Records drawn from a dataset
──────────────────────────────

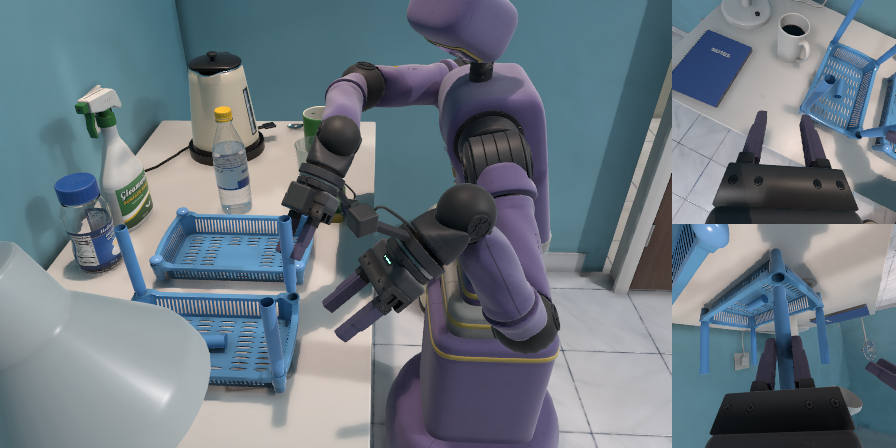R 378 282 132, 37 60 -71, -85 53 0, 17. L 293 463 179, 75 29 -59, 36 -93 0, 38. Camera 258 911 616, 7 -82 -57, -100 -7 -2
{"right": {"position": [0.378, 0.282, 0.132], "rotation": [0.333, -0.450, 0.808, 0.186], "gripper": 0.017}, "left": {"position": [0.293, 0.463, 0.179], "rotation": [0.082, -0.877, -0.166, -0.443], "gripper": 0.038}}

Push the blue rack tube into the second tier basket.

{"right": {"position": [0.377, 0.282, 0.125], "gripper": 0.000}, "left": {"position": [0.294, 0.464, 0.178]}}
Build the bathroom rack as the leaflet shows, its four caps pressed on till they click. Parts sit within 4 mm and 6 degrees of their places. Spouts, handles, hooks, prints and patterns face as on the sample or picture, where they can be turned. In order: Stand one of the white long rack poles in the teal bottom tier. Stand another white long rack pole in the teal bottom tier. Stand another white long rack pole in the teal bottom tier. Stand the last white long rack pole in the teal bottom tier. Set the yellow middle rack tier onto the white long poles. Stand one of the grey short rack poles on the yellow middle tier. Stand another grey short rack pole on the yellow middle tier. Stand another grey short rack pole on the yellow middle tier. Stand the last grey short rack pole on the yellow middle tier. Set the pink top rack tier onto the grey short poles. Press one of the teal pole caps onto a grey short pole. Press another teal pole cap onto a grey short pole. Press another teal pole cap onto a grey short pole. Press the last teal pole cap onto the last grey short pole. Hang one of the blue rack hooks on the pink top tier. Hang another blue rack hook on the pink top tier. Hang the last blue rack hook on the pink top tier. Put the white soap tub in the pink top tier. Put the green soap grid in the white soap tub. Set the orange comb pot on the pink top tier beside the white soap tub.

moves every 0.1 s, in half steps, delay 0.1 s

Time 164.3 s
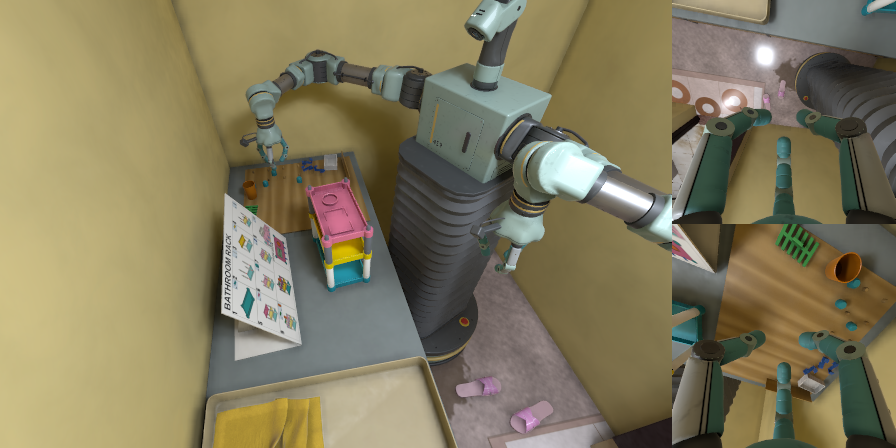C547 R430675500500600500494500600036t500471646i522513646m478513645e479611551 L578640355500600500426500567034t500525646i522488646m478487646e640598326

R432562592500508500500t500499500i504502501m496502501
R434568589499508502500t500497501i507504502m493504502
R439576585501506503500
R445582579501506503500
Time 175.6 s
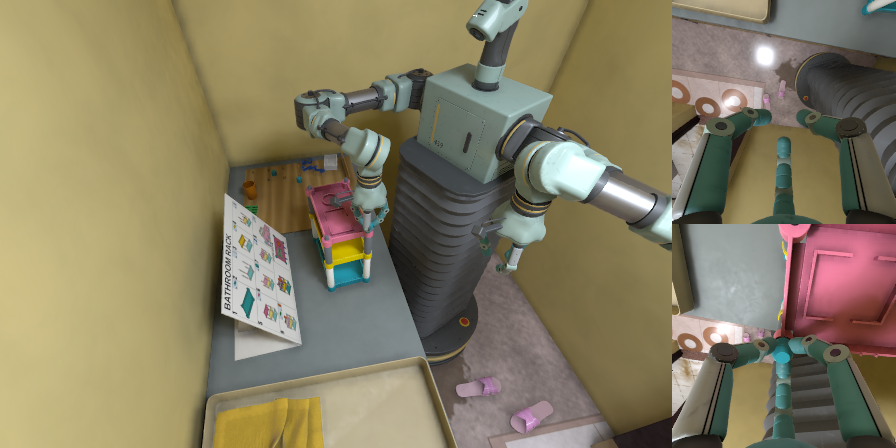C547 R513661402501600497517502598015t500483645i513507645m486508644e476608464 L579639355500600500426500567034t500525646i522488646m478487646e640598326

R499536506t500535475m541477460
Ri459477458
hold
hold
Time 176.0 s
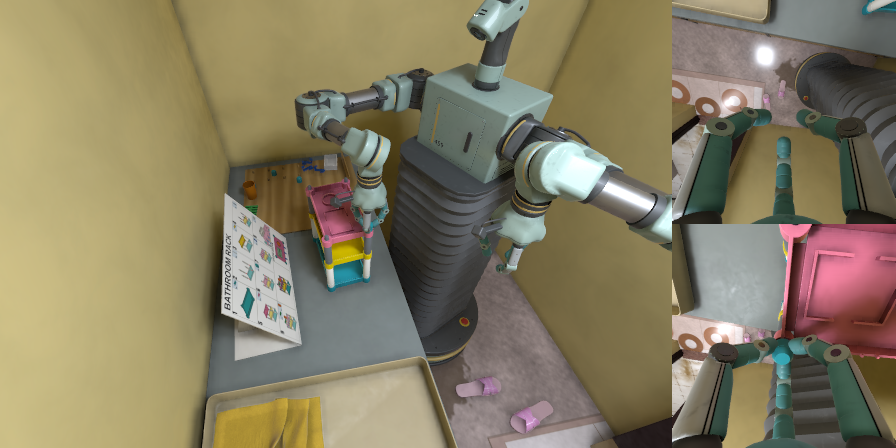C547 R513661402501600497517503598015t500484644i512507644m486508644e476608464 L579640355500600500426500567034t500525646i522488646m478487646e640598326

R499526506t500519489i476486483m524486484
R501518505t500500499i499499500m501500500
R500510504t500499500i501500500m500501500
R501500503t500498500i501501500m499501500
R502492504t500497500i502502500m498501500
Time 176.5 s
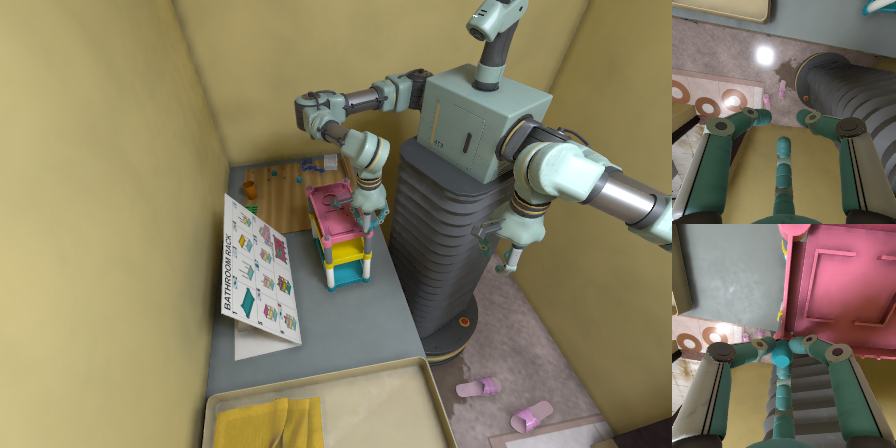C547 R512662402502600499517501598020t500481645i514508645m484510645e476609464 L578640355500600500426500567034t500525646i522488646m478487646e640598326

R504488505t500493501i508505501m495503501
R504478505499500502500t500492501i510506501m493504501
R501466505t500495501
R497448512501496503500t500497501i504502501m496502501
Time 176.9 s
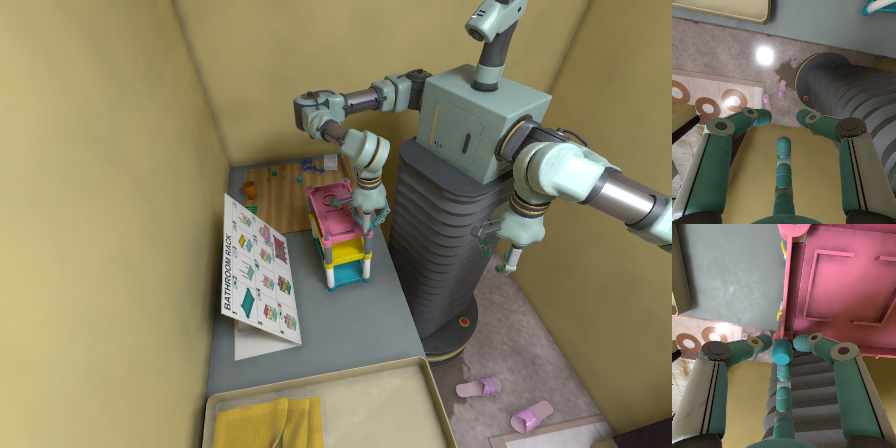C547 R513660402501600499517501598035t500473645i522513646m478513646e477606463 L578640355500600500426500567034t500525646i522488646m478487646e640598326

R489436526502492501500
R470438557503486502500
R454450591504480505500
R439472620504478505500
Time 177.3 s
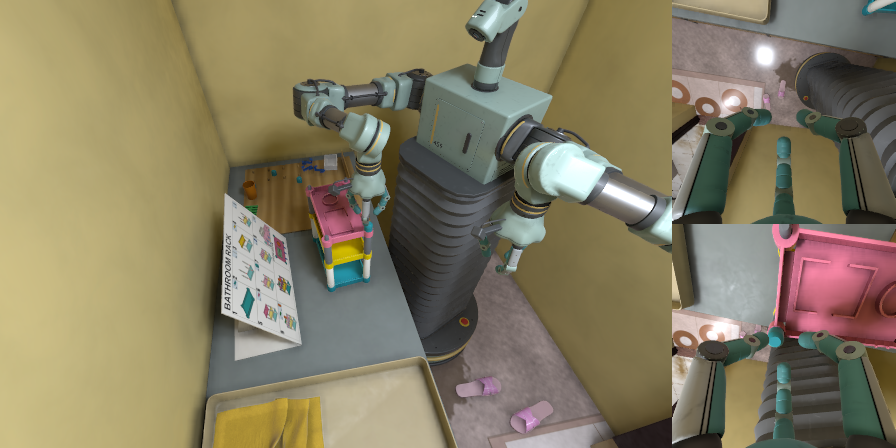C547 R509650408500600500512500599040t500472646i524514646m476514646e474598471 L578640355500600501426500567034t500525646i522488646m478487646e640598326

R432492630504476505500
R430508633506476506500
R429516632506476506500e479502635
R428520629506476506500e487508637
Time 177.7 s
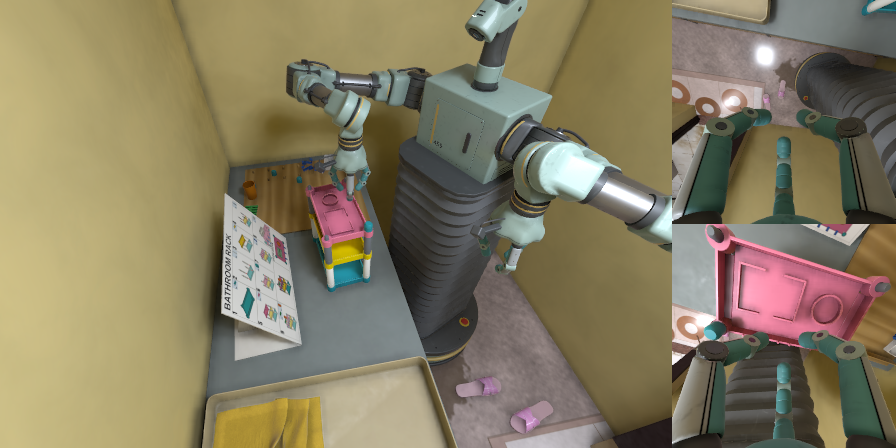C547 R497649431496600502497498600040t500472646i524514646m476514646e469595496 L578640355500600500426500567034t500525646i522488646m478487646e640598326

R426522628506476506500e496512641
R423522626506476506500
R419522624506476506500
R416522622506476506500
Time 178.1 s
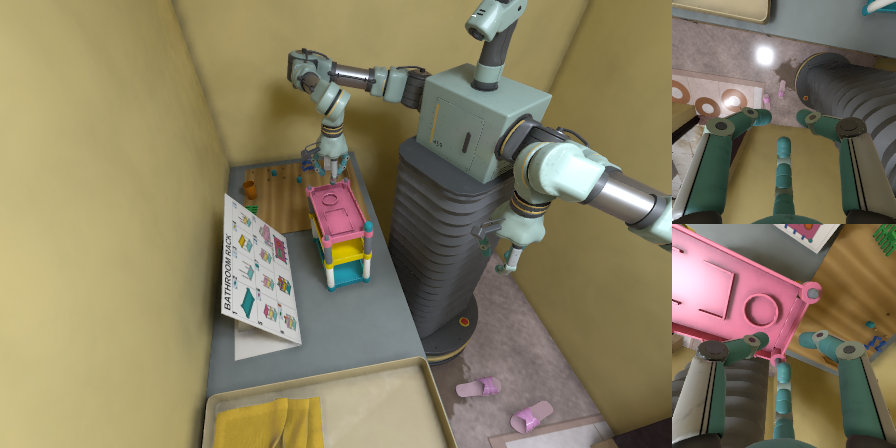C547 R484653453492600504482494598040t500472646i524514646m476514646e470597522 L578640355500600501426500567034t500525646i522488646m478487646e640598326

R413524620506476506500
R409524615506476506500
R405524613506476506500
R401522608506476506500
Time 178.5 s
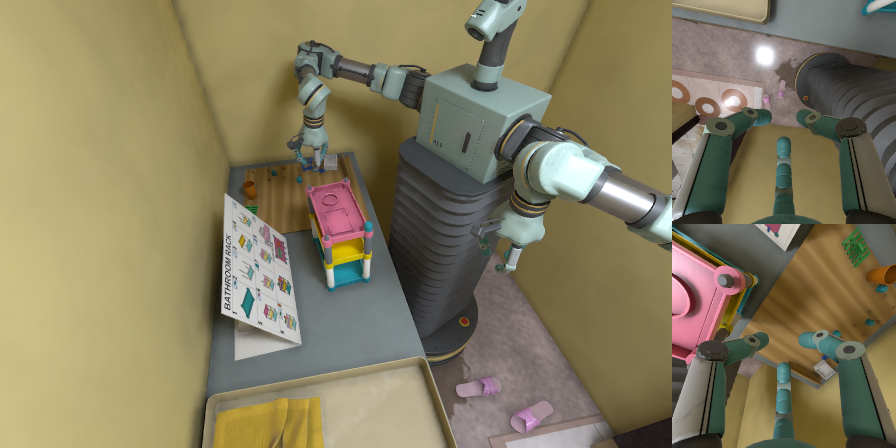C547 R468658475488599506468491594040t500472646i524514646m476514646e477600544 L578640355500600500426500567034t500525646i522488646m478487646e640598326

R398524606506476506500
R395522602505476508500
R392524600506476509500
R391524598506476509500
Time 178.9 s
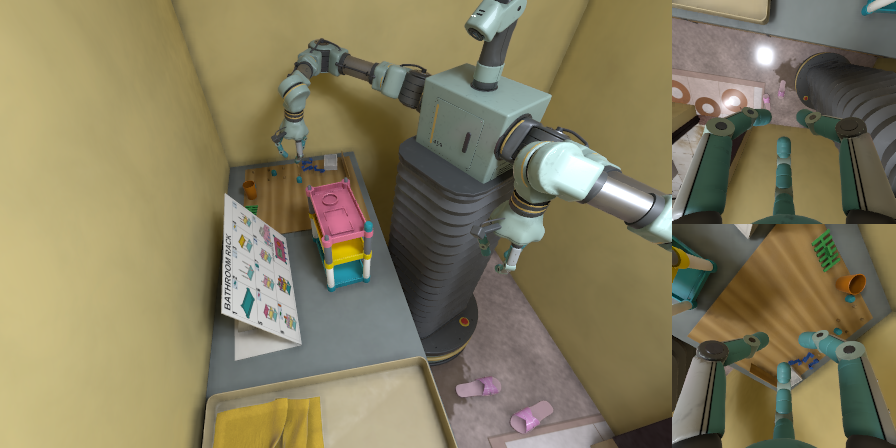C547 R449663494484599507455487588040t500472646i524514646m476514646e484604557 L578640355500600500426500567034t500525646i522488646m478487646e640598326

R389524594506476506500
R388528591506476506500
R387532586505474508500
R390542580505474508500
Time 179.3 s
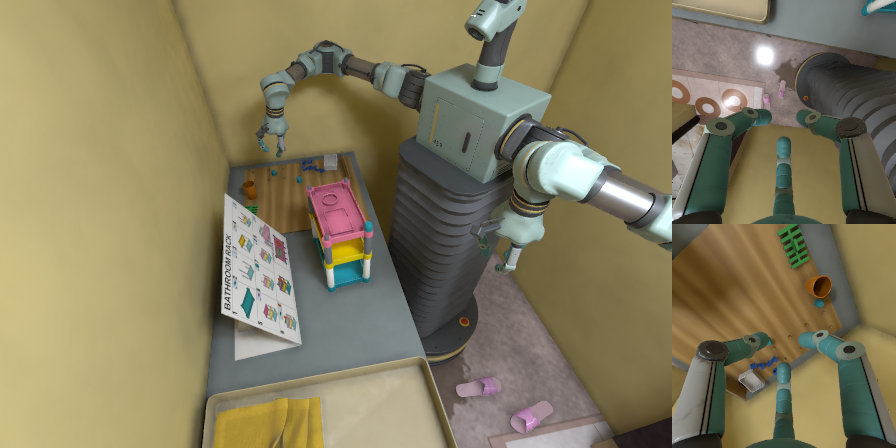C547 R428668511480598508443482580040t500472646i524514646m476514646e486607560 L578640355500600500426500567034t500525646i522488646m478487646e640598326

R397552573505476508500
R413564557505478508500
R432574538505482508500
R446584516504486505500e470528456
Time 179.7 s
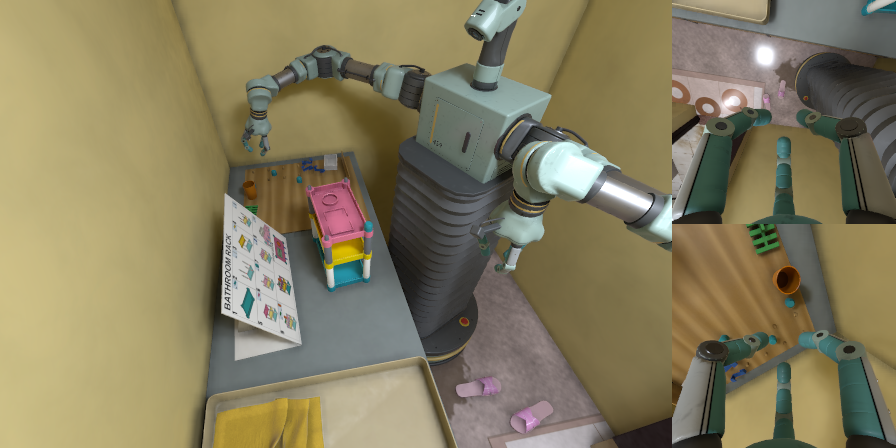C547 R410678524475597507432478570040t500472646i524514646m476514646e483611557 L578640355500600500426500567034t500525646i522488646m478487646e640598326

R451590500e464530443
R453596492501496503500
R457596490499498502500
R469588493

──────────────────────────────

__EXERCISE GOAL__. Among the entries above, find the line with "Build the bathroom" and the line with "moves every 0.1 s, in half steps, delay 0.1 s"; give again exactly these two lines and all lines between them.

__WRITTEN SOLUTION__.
Build the bathroom rack as the leaflet shows, its four caps pressed on till they click. Parts sit within 4 mm and 6 degrees of their places. Spouts, handles, hooks, prints and patterns face as on the sample or picture, where they can be turned. In order: Stand one of the white long rack poles in the teal bottom tier. Stand another white long rack pole in the teal bottom tier. Stand another white long rack pole in the teal bottom tier. Stand the last white long rack pole in the teal bottom tier. Set the yellow middle rack tier onto the white long poles. Stand one of the grey short rack poles on the yellow middle tier. Stand another grey short rack pole on the yellow middle tier. Stand another grey short rack pole on the yellow middle tier. Stand the last grey short rack pole on the yellow middle tier. Set the pink top rack tier onto the grey short poles. Press one of the teal pole caps onto a grey short pole. Press another teal pole cap onto a grey short pole. Press another teal pole cap onto a grey short pole. Press the last teal pole cap onto the last grey short pole. Hang one of the blue rack hooks on the pink top tier. Hang another blue rack hook on the pink top tier. Hang the last blue rack hook on the pink top tier. Put the white soap tub in the pink top tier. Put the green soap grid in the white soap tub. Set the orange comb pot on the pink top tier beside the white soap tub.

moves every 0.1 s, in half steps, delay 0.1 s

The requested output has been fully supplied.